The ultrasonic scalpel (Harmonic® scalpel, brand of Johnson & Johnson / Ethicon Endo-Surgery, but widely used generically for the device class) converts electrical energy from a generator into mechanical longitudinal vibration at 55.5 kHz (55,500 cycles per second) through a piezo-ceramic transducer in the hand-piece. A booster amplifies the vibration and a blade-tip horn further amplifies it to a blade-tip amplitude of approximately 50–100 µm at the cutting tip. The high-frequency mechanical vibration, delivered under surgical load against the tissue, produces (a) cavitational fragmentation of the tissue ahead of the blade, (b) frictional heating that denatures the collagen and elastin in vessel walls and achieves haemostasis, with relatively low lateral thermal spread (typically < 1.5 mm, less than monopolar electrosurgery). The result is simultaneous cutting and coagulation without the passage of electrical current through the patient — the basis of the device's clinical advantage over high-frequency electrosurgery and the reason it has become the standard instrument for laparoscopic dissection, vessel sealing, and open surgery.

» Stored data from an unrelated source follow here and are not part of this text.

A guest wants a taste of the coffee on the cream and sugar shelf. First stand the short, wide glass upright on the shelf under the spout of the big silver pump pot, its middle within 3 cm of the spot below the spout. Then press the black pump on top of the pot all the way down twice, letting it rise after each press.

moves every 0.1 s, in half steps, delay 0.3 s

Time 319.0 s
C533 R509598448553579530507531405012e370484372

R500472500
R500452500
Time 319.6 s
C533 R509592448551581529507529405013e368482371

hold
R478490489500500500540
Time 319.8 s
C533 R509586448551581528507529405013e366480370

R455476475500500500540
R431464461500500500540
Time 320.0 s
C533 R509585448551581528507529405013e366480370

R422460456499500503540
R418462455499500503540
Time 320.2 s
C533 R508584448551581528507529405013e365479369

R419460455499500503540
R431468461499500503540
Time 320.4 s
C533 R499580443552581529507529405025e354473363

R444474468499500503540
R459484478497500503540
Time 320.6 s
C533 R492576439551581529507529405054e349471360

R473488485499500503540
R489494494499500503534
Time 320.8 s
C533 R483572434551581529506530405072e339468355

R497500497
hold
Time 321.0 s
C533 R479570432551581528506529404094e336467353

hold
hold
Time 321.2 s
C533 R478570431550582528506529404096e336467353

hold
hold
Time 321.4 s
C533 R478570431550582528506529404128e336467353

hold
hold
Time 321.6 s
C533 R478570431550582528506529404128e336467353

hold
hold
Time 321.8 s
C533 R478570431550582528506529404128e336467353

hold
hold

The standards governing ultrasonic scalpel testing span the Chinese GB 9706.1-2020 and GB 9706.202-2021 (electrical safety of medical electrical equipment), the YY 1750-2020 (the Chinese product standard for ultrasonic soft-tissue cutting-and-haemostasis devices), the YY/T 0644 (measurement of basic output characteristics), the international IEC 60601-1 / IEC 60601-2-2 (electrical safety), ISO 10993 / GB/T 16886 (biocompatibility), and AAMI TIR30 (cleaning and sterilisation validation for remanufactured single-use devices). An ultrasonic scalpel placed on the Chinese market requires NMPA registration as a Class III medical device with the YY 1750 + GB 9706.1 + GB 9706.202 type-test dossier; on the US market, FDA 510(k) clearance (product code "Instrument, Ultrasonic Surgical" — K012176 is the original Harmonic®) with the electrical-safety + biocompatibility + clinical performance package.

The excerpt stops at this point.